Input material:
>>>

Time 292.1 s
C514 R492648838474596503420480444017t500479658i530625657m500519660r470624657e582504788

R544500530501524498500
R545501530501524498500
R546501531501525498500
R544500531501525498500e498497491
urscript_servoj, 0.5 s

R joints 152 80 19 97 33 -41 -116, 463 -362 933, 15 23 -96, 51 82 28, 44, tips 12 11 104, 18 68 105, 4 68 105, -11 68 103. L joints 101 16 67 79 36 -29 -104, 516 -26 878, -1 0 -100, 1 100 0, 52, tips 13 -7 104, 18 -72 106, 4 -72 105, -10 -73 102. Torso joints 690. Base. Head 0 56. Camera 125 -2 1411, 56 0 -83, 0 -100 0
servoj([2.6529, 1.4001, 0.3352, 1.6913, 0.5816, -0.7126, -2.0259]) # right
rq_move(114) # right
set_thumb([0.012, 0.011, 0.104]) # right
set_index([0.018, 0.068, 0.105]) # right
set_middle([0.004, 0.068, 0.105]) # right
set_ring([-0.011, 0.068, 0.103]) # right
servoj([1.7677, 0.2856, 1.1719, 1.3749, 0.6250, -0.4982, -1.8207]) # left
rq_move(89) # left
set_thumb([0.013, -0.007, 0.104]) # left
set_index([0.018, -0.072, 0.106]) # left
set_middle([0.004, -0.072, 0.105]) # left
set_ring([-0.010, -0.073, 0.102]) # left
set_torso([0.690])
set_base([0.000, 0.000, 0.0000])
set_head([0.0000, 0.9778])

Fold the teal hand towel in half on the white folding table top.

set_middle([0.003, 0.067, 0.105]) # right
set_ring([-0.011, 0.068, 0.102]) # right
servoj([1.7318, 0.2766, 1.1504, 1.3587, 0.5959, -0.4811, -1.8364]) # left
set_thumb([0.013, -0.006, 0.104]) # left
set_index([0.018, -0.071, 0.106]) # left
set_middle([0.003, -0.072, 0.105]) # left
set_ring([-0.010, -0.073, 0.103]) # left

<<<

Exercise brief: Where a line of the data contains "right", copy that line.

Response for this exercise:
servoj([2.6529, 1.4001, 0.3352, 1.6913, 0.5816, -0.7126, -2.0259]) # right
rq_move(114) # right
set_thumb([0.012, 0.011, 0.104]) # right
set_index([0.018, 0.068, 0.105]) # right
set_middle([0.004, 0.068, 0.105]) # right
set_ring([-0.011, 0.068, 0.103]) # right
set_middle([0.003, 0.067, 0.105]) # right
set_ring([-0.011, 0.068, 0.102]) # right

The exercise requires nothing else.